Why Would a Horse Eat Dirt? Causes, Risks & Fixes

Horses eat dirt most commonly because they’re seeking minerals their diet is lacking, especially iron and copper. It can also be a response to boredom, insufficient forage, or simply individual preference. The behavior has a formal name, geophagia, and while it’s not always a sign of trouble, persistent dirt eating deserves attention because of the risk of sand buildup in the gut.

Mineral Deficiencies Are the Leading Cause

When researchers analyzed soil from spots where horses repeatedly ate dirt, they found significantly higher concentrations of iron and copper compared to nearby control samples. The horses weren’t eating just any dirt. They were targeting mineral-rich patches, suggesting these specific elements drive the behavior.

Blood work supports this pattern. A study comparing horses with pica (the urge to eat non-food substances) to healthy controls found that horses engaging in the behavior had notably lower serum iron and copper levels, along with a lower copper-to-zinc ratio. Hemoglobin values trended lower too, though the difference wasn’t statistically significant. The takeaway: iron and copper deficiency appears to play a real role in why some horses seek out soil.

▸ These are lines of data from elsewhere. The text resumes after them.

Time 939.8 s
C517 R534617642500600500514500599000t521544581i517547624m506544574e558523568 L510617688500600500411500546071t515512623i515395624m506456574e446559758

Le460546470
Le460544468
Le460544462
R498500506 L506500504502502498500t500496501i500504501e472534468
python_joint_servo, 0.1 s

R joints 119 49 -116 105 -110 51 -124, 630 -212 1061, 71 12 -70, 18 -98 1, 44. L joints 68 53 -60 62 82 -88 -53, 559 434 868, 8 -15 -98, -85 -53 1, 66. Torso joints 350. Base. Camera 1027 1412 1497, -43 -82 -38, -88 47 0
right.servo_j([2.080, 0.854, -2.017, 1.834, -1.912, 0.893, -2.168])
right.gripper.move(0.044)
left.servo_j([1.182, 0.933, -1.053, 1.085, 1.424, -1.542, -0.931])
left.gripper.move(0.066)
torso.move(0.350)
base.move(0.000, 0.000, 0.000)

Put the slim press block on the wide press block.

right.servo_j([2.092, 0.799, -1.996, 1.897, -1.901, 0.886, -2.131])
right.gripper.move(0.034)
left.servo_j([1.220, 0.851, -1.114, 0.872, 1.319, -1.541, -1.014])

Feral horses that eat dirt are often targeting highly saline (salty) spots to meet their sodium needs. Domesticated horses with access to a salt block are less likely to be sodium-deficient, but if the block is inconveniently placed or the horse doesn’t use it regularly, salt-seeking behavior can still show up as dirt eating.

Boredom and Lack of Forage

Not every dirt-eating horse is mineral deficient. Some are just bored. A horse licking its concrete waterer or scooping up a mouthful of soil may be more under-stimulated than nutritionally deprived. Extended periods of confinement with little or no long-stemmed forage are a well-known setup for these kinds of oral behaviors, including wood chewing, mane and tail chewing in young horses, and eating dirt.

Horses have a deep-seated need to chew. When they’re fed primarily pellets or grain concentrates without enough hay, that chewing drive doesn’t get satisfied. The mouth stays busy looking for something else, and dirt is available. Increasing turnout time, providing free-choice hay, or using slow feeders can significantly reduce the behavior in horses where boredom is the root cause.

Some Horses Simply Prefer It

Geophagia appears to be partly an individual quirk. Even horses on well-balanced commercial feeds sometimes eat dirt, and adding extra minerals doesn’t always stop it. Kentucky Equine Research notes that if you’re already feeding the recommended amount of a fortified commercial product, your horse likely isn’t suffering a mineral deficiency, and supplementing more minerals may not resolve the issue. Some horses genuinely seem to like the taste or texture of certain soils, particularly those with a metallic (iron-rich) flavor.

The Real Risk: Sand Buildup in the Gut

The biggest concern with chronic dirt eating isn’t the behavior itself. It’s what accumulates inside. Horses can ingest significant amounts of sand and grit along with soil, and that material settles in the large colon over time. The tricky part is that horses can carry a substantial sand load with no visible symptoms at all.

When problems do develop, the most common presentation is acute colic. This happens when accumulated sand causes a partial or complete obstruction in the large colon, sometimes combined with gas distension behind the blockage. The signs can be vague and overlap with other digestive issues, making it hard to distinguish from other types of colic without a veterinary exam. In some cases, a vet can feel the impaction during a rectal examination or find sand in retrieved fecal samples.

You can do a rough check at home by placing a few fecal balls in a clear plastic bag or glove, adding water, mixing it up, and letting it settle. Sand will sink to the bottom. If you see a noticeable layer, your horse is ingesting more than a trivial amount.

What You Can Do About It

Start by evaluating the basics. Is your horse getting free-choice hay or enough long-stemmed forage throughout the day? Is a salt block available and in a location the horse actually uses? These two adjustments alone resolve many cases.

If the behavior persists despite adequate forage and salt, a blood panel checking iron, copper, and zinc levels can help identify whether a true mineral deficiency is at play. This is worth pursuing especially if the horse is on pasture-only feeding without a fortified concentrate, since pasture mineral content varies widely by region and soil type.

For horses that eat dirt regardless of diet changes, managing the environment becomes the priority. Feeding hay off rubber mats instead of bare ground reduces incidental sand intake. Increasing turnout and social time addresses boredom. Psyllium husk supplements, given in periodic courses, are commonly used to help move accumulated sand through the digestive tract, though their effectiveness varies and they work best as prevention rather than treatment for an existing impaction.

Persistent, aggressive dirt eating that doesn’t respond to dietary or environmental changes warrants a full veterinary workup to rule out underlying gastrointestinal discomfort, including gastric ulcers, which are common in stalled horses and can drive unusual oral behaviors.